Four years ago AMD decided to change course entirely with their desktop and server CPUs. Instead of evolving the “Bulldozer” style architecture featuring CMT (Core Multi-Threading) they were going to do a clean sheet design that focused on efficiency, IPC, and scalability. While Bulldozer certainly could scale the thread count fairly effectively, the overall performance targets and clockspeeds needed to compete with Intel were just not feasible considering the challenges of process technology. AMD brought back Jim Keller to lead this effort, an industry veteran with a huge amount of experience across multiple architectures. Zen was born.
Hot Chips 28
This year’s Hot Chips is the first deep dive that we have received about the features of the Zen architecture. Mike Clark is taking us through all of the changes and advances that we can expect with the upcoming Zen products.
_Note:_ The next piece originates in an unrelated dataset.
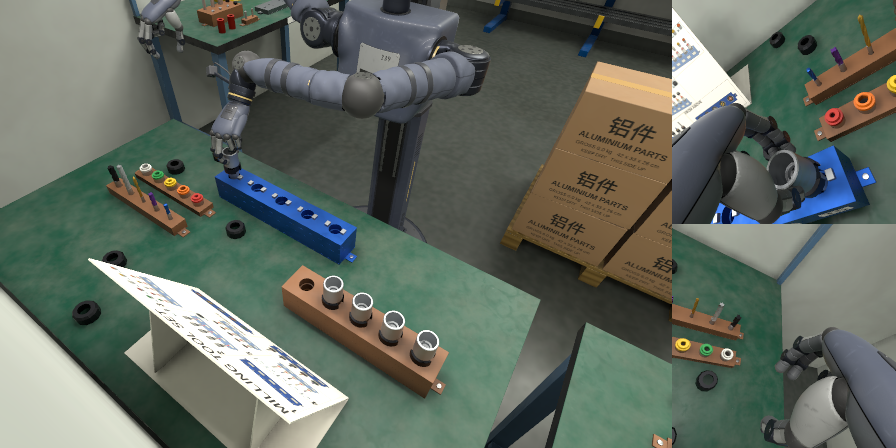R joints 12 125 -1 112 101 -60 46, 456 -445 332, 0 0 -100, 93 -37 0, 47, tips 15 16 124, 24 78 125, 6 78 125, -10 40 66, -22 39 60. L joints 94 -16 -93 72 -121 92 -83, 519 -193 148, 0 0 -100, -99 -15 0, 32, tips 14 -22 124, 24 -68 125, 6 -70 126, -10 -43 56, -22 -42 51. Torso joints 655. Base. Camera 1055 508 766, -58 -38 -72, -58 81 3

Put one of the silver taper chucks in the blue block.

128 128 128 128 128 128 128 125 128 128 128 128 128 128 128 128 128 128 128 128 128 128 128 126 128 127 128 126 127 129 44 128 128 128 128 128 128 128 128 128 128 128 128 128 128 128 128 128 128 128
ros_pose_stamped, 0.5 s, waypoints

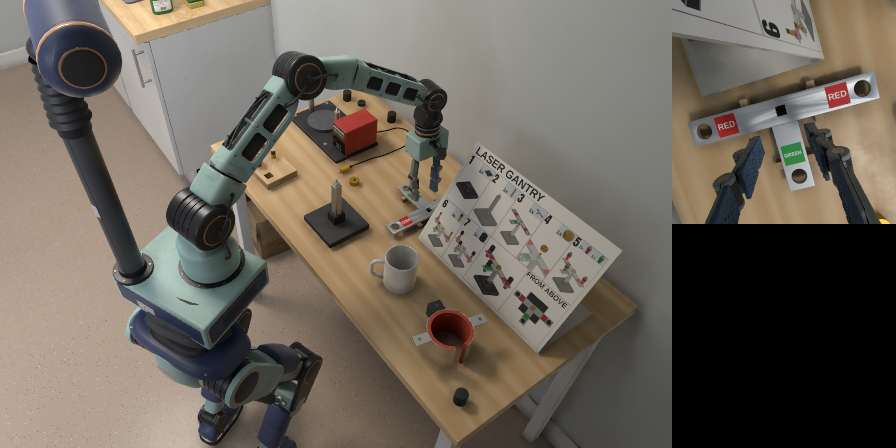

Zen is a clean sheet design that borrows very little from previous architectures. This is not to say that concepts that worked well in previous architectures were not revisited and optimized, but the overall floorplan has changed dramatically from what we have seen in the past. AMD did not stand still with their Bulldozer products, and the latest Excavator core does improve upon the power consumption and performance of the original. This evolution was simply not enough considering market pressures and Intel’s steady improvement of their core architecture year upon year. Zen was designed to significantly improve IPC and AMD claims that this product has a whopping 40% increase in IPC (instructions per clock) from the latest Excavator core.
AMD also has focused on scaling the Zen architecture from low power envelopes up to server level TDPs. The company looks to have pushed down the top end power envelope of Zen from the 125+ watts of Bulldozer/Vishera into the more acceptable 95 to 100 watt range. This also has allowed them to scale Zen down to the 15 to 25 watt TDP levels without sacrificing performance or overall efficiency. Most architectures have sweet spots where they tend to perform best. Vishera for example could scale nicely from 95 to 220 watts, but the design did not translate well into sub-65 watt envelopes. Excavator based “Carrizo” products on the other hand could scale from 15 watts to 65 watts without real problems, but became terribly inefficient above 65 watts with increased clockspeeds. Zen looks to address these differences by being able to scale from sub-25 watt TDPs up to 95 or 100. In theory this should allow AMD to simplify their product stack by offering a common architecture across multiple platforms.